What makes this work is that the baseline is stored as a JSON artifact in the repo. Every change produces a diff you can read like a code review: “adversarial/deprecated-SKU recall@5 dropped from 0.91 to 0.78, +42ms latency.” You ship it, or you don’t, but the argument is concrete.
What it cost, what it bought
Building out the dataset properly took roughly four working days on the last engagement. Two with the domain expert, two cleaning and labelling. The harness took an afternoon. The CI wire up took an hour. Call it a week of one person’s time on a project that will run for years.

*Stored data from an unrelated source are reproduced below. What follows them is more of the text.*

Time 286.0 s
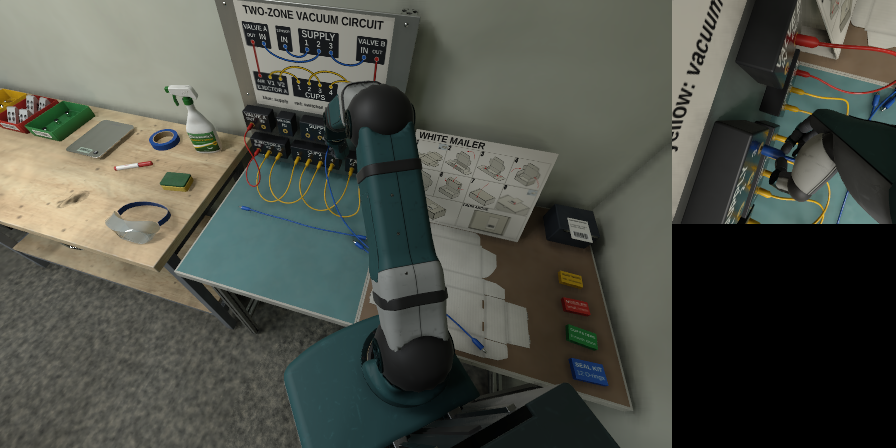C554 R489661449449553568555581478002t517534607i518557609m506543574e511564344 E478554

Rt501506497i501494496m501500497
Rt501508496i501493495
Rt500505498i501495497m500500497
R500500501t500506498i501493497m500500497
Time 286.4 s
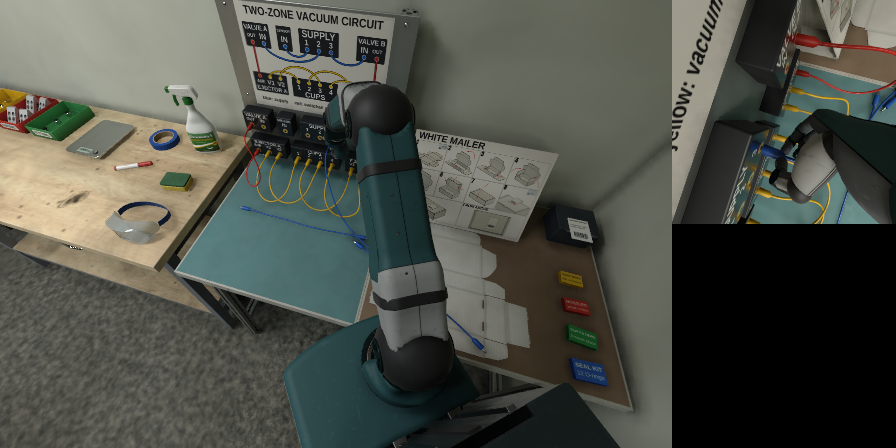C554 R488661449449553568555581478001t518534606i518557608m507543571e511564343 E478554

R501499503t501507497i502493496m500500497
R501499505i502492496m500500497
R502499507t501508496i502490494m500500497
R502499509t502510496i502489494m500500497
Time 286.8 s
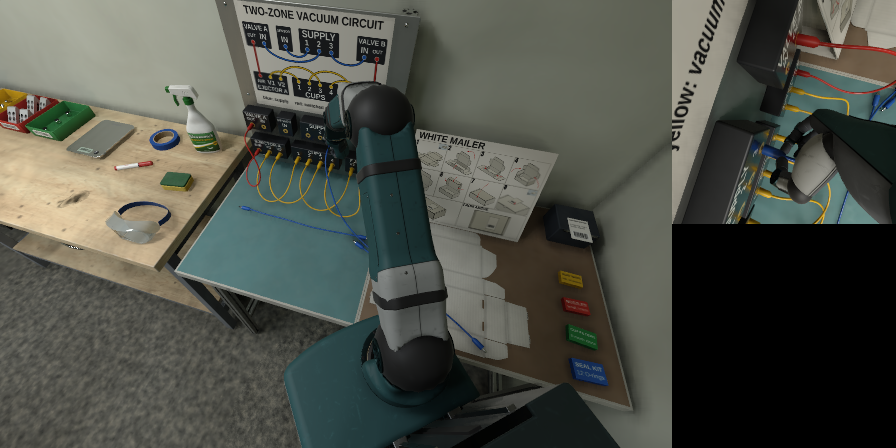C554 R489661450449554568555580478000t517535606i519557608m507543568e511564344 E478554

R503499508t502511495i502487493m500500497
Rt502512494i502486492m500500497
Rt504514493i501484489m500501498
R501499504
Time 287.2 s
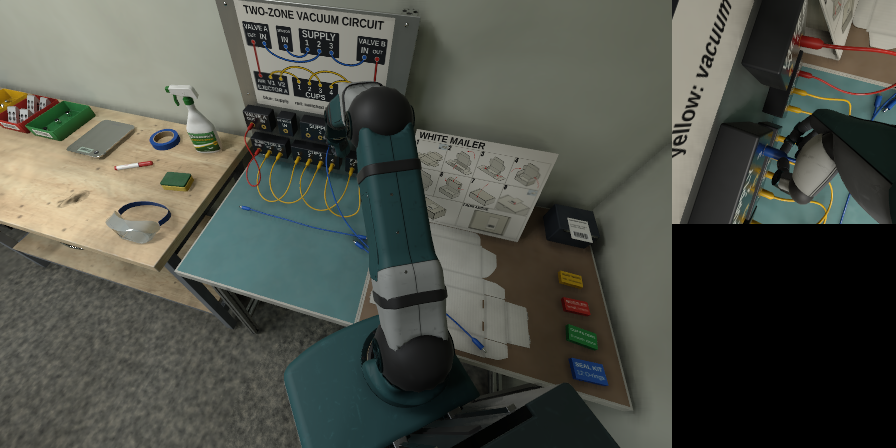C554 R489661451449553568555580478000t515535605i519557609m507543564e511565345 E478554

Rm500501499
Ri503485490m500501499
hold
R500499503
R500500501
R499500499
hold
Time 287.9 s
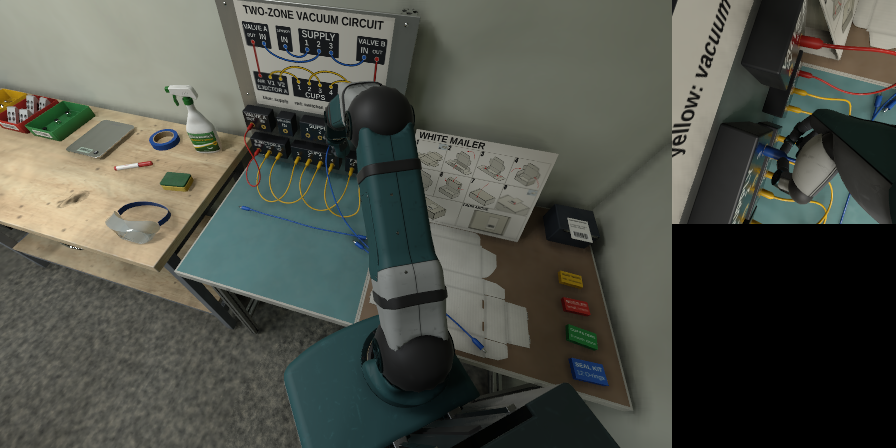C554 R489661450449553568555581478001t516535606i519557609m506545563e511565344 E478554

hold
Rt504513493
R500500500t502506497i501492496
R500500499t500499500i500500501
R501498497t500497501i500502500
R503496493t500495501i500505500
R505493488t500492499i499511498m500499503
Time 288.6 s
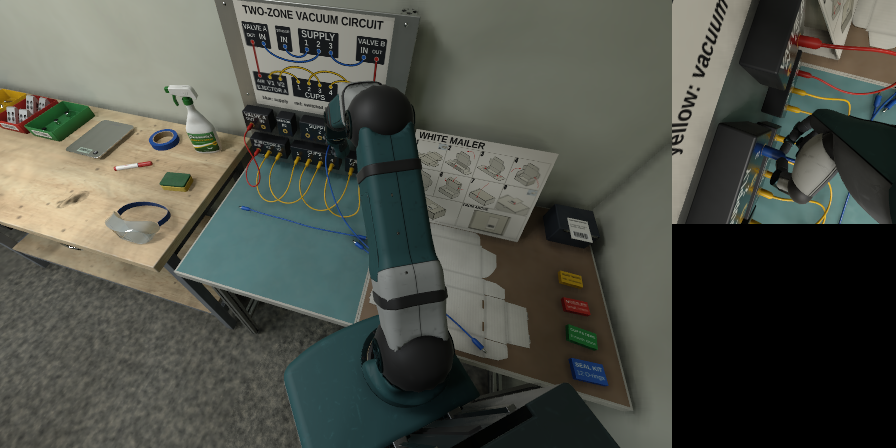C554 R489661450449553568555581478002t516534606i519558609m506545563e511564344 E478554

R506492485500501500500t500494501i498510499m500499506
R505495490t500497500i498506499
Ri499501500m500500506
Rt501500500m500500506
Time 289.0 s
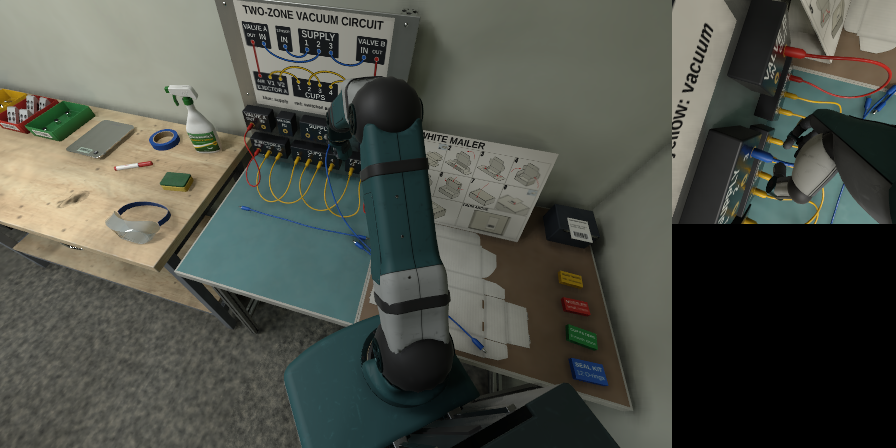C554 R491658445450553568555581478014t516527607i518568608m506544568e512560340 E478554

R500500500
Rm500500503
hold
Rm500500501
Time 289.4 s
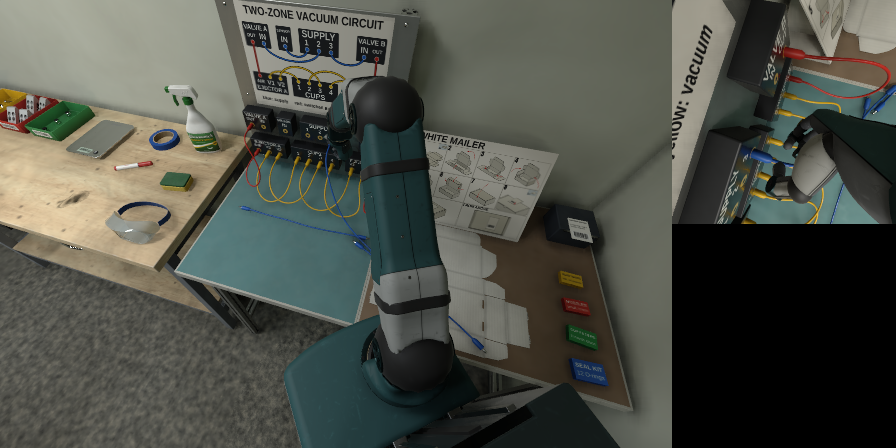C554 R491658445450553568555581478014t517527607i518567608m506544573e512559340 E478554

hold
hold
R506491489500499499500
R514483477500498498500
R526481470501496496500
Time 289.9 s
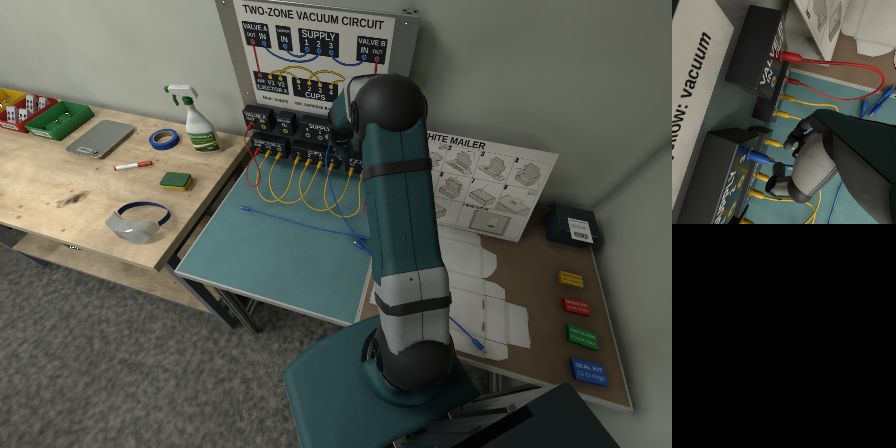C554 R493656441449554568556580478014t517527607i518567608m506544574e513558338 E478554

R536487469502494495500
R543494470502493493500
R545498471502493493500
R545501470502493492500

In return: the first time we swapped the embedding model, we saw the adversarial slice crater in the PR. The second time, we caught a prompt tweak that quietly broke JSON output for 12% of cases. Neither would have been visible to a human reviewer reading the diff. Both would have shipped to production, and both would have been discovered by the support team three weeks later. Politely. At scale.
The loop is small. The loop is boring. It is the single highest leverage thing I do on any agent project. Everything else (the agent graph, the retrieval strategy, the prompt library) is downstream of “can I measure whether this change made things better.”
If you’re shipping LLM features and you don’t have this yet, build the dataset tomorrow. Skip the harness. Skip the CI. Just write forty cases. The rest will follow.